When a business acquires a fixed asset, it estimates the asset’s useful life—the period over which the asset will provide economic benefits. However, due to changes in technology, usage patterns, or maintenance conditions, businesses may need to revise the remaining expected life of an asset. This change affects future depreciation calculations and financial reporting. Below, we explore the reasons for adjusting an asset’s useful life, how to recalculate depreciation, and the accounting treatment.
1. Reasons for Changing the Remaining Expected Life of an Asset
A. Technological Advancements
Rapid advancements in technology may shorten an asset’s useful life, making it obsolete sooner than expected.
B. Changes in Usage
If an asset is used more intensively than planned, its useful life may decrease. Conversely, reduced usage may extend its lifespan.
C. Improved Maintenance
Regular servicing and repairs can extend an asset’s useful life beyond its original estimate.
D. Changes in Business Operations
Companies may revise an asset’s useful life due to shifts in business strategy, such as downsizing or expanding operations.
E. Legal or Environmental Regulations
New regulations may require businesses to phase out certain assets earlier than planned.

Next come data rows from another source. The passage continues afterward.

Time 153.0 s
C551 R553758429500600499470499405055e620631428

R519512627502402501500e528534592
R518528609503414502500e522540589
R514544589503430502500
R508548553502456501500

2. Accounting Treatment for Changes in Asset Life
When an asset’s remaining life is revised, the change is applied prospectively—meaning past depreciation remains unchanged, and the new estimate affects only future depreciation.
Formula for Adjusted Depreciation
New Annual Depreciation = (Current Book Value – Residual Value) ÷ Revised Remaining Useful Life
- Current Book Value: The asset’s value after accumulated depreciation.

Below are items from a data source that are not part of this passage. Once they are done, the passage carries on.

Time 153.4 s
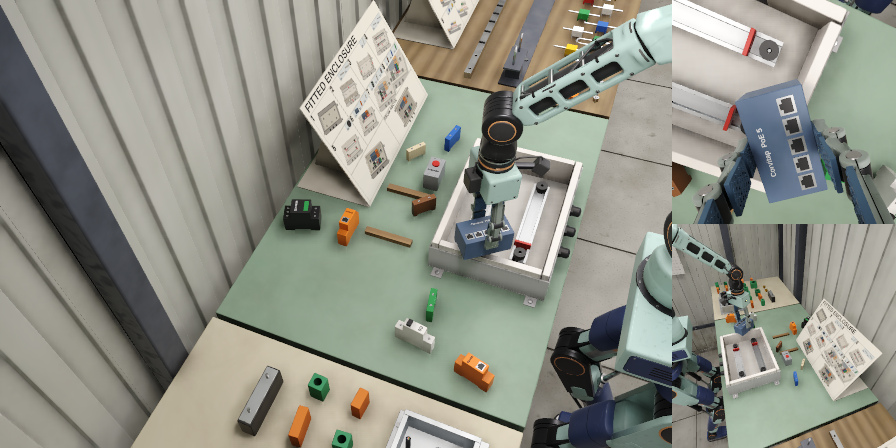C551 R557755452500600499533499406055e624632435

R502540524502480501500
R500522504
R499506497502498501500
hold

- Residual Value: The estimated salvage value at the end of its life.
- Revised Remaining Useful Life: The newly estimated years of use.
3. Example of Changing the Expected Life of an Asset
Scenario:
- A company purchases a machine for $100,000.
- The initial estimated useful life is 10 years.
- The asset has a residual value of $10,000.
- The company uses the Straight-Line Depreciation Method.
Step 1: Calculate Original Depreciation
Annual Depreciation = (Cost – Residual Value) ÷ Useful Life
= ($100,000 – $10,000) ÷ 10
= $9,000 per year
Step 2: Determine Book Value After 5 Years
Accumulated Depreciation = 5 × $9,000 = $45,000
Book Value = Cost – Accumulated Depreciation
= $100,000 – $45,000 = $55,000
Step 3: Change in Remaining Useful Life
The company reassesses the asset and estimates it will now last for 7 more years instead of 5.
Step 4: Recalculate Depreciation
New Depreciation = (Book Value – Residual Value) ÷ Revised Remaining Life
= ($55,000 – $10,000) ÷ 7
= $6,429 per year
Step 5: Journal Entry for Adjusted Depreciation
Debit: Depreciation Expense $6,429
Credit: Accumulated Depreciation $6,429
4. Impact of Changing the Asset’s Useful Life
A. Balance Sheet
- The asset’s book value remains unchanged; only future depreciation changes.
- Accumulated depreciation continues to increase.
B. Income Statement
- Annual depreciation expense decreases (or increases) based on the new estimate.
- Net income may improve if depreciation decreases.
C. Cash Flow Statement
- Since depreciation is a non-cash expense, the cash flow statement is not directly affected.
5. Advantages of Revising an Asset’s Useful Life
- More Accurate Financial Reporting: Ensures that depreciation reflects the asset’s actual lifespan.
- Better Decision-Making: Helps businesses manage asset replacement strategies.
- Tax Benefits: Adjusting depreciation may reduce taxable income in certain years.
6. Disadvantages of Revising an Asset’s Useful Life
- Complex Adjustments: Requires continuous asset reassessment.
- Potential Investor Concerns: Frequent changes may raise questions about asset management.
7. When Should a Business Change the Remaining Life of an Asset?
- If the asset is used more or less than originally expected.
- When technology changes impact the asset’s viability.
- If maintenance efforts extend or shorten the asset’s lifespan.
Ensuring Accurate Depreciation with Asset Life Revisions
Revising the remaining expected life of an asset ensures that depreciation aligns with its actual usage. By making prospective adjustments, businesses improve financial accuracy, optimize tax planning, and enhance asset management strategies.